Inizia per le comunità asine un periodo di relativa crescita economica proprio a partire dalla metà del Settecento, quando si registra il maggiore sviluppo demografico grazie alle attività commerciali e anche alla pastorizia: tra Clauzetto e Vito d’Asio nel 1767 si contavano 3.600 residenti, mentre a fine ottocento, prima dello smembramento, la pieve contava oltre cinquemila anime. Nel contesto di tale economia montana, dove ogni frutto della terra era conquistato a fatica e tutto il trasporto avveniva a spalle o a dorso di mulo, la pastorizia ebbe un suo peso specifico, e il formaggio “asino” un suo vero punto di forza: che la tradizione e la fama di tale prodotto fosse secolare si evince anche dal testamento di Francesco Savorgnan (1373) che documenta come la villa di Clauzetto dovesse annualmente consegnare al suo signore 119 libbre di formaggio, di fatto anche la principale dotazione delle Chiese, come la stessa San Giacomo, cui si aggiungeva il vino, per lo più bianco.

Clauzetto si distingue inoltre per essere un territorio particolarmente ricco di vocazioni ecclesiastiche in virtù di una propensione all’istruzione letteraria e scientifica dei suoi abitanti, esprimendo una cultura che si esplica chiaramente nel corso dei secoli in pregevoli opere di architettura e arte sacra: come ben sottolinea Ippolito Nievo nelle sue Confessioni in merito alla presunta potenza del clero locale nell’ambito della diocesi di Concordia, potenza anche numerica soprattutto nel corso dell’ottocento, Clauzetto diede i natali a illustri uomini di chiesa.

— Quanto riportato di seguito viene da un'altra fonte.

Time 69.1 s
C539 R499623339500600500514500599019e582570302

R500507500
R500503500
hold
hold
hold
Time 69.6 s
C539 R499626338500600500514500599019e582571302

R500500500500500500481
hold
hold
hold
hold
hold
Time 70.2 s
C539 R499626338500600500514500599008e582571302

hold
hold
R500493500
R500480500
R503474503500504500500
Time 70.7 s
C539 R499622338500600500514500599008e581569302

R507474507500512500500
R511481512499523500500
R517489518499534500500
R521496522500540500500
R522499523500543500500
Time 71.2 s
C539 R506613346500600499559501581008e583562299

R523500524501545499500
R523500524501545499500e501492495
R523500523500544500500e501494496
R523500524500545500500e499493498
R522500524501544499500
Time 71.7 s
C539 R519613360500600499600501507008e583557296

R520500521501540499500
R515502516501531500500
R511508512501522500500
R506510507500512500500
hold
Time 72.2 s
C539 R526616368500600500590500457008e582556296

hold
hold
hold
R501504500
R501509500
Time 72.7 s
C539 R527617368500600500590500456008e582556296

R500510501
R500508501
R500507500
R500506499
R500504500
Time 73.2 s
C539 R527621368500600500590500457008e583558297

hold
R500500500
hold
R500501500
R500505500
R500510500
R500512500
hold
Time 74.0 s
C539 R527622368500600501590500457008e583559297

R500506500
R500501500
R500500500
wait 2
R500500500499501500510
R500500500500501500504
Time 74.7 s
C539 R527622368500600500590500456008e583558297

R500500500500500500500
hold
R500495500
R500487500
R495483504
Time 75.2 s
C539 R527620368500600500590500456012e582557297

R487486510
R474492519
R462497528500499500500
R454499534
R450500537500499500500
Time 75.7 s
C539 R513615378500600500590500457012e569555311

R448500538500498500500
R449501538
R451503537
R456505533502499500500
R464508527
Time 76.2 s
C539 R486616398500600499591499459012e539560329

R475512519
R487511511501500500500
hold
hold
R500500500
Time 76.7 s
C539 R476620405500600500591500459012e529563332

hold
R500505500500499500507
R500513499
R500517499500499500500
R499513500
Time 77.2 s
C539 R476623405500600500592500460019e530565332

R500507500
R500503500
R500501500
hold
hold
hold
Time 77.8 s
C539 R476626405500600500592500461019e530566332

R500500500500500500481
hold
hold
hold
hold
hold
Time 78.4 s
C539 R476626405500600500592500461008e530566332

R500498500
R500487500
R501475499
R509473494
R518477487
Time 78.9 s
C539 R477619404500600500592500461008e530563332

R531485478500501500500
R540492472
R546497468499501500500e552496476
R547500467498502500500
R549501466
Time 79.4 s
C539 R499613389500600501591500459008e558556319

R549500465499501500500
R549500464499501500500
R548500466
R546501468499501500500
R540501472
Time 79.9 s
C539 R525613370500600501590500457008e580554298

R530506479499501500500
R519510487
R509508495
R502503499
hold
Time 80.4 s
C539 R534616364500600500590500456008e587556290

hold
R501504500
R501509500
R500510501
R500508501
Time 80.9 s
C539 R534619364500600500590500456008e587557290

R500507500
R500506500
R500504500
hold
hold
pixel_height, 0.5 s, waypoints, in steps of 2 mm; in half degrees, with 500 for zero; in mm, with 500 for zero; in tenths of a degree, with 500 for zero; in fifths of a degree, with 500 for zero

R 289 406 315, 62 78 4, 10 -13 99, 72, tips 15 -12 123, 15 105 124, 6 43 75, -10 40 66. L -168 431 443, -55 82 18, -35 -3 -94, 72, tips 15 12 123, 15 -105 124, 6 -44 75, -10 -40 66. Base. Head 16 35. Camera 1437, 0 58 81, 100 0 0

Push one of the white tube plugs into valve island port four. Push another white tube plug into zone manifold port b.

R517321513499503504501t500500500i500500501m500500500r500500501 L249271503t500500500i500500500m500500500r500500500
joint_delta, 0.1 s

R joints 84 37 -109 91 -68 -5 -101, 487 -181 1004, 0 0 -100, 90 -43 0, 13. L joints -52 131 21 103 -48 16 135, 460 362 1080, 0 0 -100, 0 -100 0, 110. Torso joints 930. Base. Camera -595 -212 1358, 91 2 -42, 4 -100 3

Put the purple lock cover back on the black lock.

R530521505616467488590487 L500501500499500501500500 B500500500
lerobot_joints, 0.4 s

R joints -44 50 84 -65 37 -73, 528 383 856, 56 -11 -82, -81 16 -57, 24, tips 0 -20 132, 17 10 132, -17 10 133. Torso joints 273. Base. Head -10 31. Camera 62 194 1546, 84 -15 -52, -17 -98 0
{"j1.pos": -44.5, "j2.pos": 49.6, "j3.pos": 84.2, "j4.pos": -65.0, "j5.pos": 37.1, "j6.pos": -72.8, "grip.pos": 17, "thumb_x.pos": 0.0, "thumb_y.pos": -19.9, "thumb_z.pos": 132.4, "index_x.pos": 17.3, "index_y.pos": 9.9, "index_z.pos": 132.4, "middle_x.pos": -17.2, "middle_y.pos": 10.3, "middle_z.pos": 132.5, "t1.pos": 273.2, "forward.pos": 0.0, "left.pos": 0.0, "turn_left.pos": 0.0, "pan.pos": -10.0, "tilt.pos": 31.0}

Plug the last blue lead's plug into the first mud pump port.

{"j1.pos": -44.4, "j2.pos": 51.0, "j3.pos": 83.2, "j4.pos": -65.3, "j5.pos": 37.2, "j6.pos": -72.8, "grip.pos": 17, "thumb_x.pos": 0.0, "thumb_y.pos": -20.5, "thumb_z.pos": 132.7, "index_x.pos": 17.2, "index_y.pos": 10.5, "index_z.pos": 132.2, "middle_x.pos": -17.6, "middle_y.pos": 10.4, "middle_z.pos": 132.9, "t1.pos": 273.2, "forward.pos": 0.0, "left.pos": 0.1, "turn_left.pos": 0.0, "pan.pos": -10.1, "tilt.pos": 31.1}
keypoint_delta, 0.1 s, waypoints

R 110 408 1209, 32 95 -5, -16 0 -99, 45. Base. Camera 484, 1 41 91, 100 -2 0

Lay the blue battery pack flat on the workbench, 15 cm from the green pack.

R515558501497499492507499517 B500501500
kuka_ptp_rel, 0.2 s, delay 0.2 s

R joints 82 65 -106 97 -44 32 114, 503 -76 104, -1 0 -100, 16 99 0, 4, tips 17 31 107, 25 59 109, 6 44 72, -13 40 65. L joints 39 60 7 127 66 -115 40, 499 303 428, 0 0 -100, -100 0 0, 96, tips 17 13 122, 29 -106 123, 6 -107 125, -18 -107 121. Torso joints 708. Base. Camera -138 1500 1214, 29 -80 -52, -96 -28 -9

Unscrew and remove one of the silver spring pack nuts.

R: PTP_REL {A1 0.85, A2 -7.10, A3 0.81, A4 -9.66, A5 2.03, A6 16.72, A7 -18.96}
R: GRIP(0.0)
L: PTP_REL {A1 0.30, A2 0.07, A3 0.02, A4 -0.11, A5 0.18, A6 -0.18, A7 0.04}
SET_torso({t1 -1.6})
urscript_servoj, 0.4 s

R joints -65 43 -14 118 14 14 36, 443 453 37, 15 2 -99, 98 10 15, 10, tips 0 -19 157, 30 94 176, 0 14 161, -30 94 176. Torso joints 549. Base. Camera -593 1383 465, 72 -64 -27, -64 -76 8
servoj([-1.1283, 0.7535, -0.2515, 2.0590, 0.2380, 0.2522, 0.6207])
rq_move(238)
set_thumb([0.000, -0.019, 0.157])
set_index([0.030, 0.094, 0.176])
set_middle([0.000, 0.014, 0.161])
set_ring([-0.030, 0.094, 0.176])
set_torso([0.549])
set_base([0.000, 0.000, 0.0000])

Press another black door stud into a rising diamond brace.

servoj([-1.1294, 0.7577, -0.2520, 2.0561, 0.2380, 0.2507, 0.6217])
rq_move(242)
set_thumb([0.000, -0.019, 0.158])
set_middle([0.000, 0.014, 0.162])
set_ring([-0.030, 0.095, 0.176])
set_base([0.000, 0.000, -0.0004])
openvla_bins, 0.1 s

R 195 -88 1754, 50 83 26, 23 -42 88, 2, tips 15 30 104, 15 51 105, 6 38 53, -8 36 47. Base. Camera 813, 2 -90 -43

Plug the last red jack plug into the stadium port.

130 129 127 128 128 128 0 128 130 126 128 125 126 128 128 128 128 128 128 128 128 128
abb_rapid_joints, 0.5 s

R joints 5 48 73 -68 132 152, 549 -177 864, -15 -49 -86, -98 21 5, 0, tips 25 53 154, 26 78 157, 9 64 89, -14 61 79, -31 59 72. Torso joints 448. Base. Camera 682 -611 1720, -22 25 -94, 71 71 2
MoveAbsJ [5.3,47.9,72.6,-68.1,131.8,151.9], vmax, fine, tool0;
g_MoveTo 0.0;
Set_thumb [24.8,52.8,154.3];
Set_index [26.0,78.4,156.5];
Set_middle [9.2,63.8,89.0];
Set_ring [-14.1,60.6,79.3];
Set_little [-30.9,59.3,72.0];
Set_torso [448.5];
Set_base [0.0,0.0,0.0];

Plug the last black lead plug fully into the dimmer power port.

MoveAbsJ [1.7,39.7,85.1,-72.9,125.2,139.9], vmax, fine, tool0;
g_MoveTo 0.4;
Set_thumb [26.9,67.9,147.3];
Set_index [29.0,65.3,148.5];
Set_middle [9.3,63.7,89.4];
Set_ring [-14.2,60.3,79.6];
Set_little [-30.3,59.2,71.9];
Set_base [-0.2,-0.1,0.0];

Tra questi spicca Daniele Concina (Clauzetto, 1687-Venezia, 1756 ) frate domenicano noto per i suoi studi e pubblicazioni di filosofia e teologia, stabilitosi a Venezia, e soprattutto per la sua fama di predicatore e polemista, all’epoca propugnatore della corrente rigorista propria del suo ordine opposta al probabilismo dei gesuiti. Giovanni Domenico Rizzolati nativo della borgata Corgnâl, (Clauzetto, 1799-Roma, 1862), francescano, fu invece missionario in Cina vescovo di Aradia e vicario apostolico delle province di Huquang.

Tra le opere conservate nella Pinacoteca udinese, pervenuta per acquisto nel 1890 da Gio. Battista Politi, si conserva anche una copia del ritratto del canonico Giovanni Politi (Pinzano al Tagliamento, 1738-1815) esponente di un’antica e agiata famiglia originaria di Dominisia, eseguito dal nipote Odorico figlio del fratello Giacomo (olio su tela, cm. 55X43). Conseguita la laurea in diritto a Padova nel 1763, venne nominato dal vescovo di Concordia, Luigi Maria Gabrielli, professore di lettere al Seminario diocesano di Portogruaro. Resse la parrocchia di Vito d’Asio e nei suoi ultimi anni divenne canonico del capitolo di Concordia e vicario generale della Diocesi. Scrisse in nove tomi un trattato Iurisprudentiae Ecclesiasticae Universale, edito a Venezia nel 1787 e accolto favorevolmente da papa Pio VI.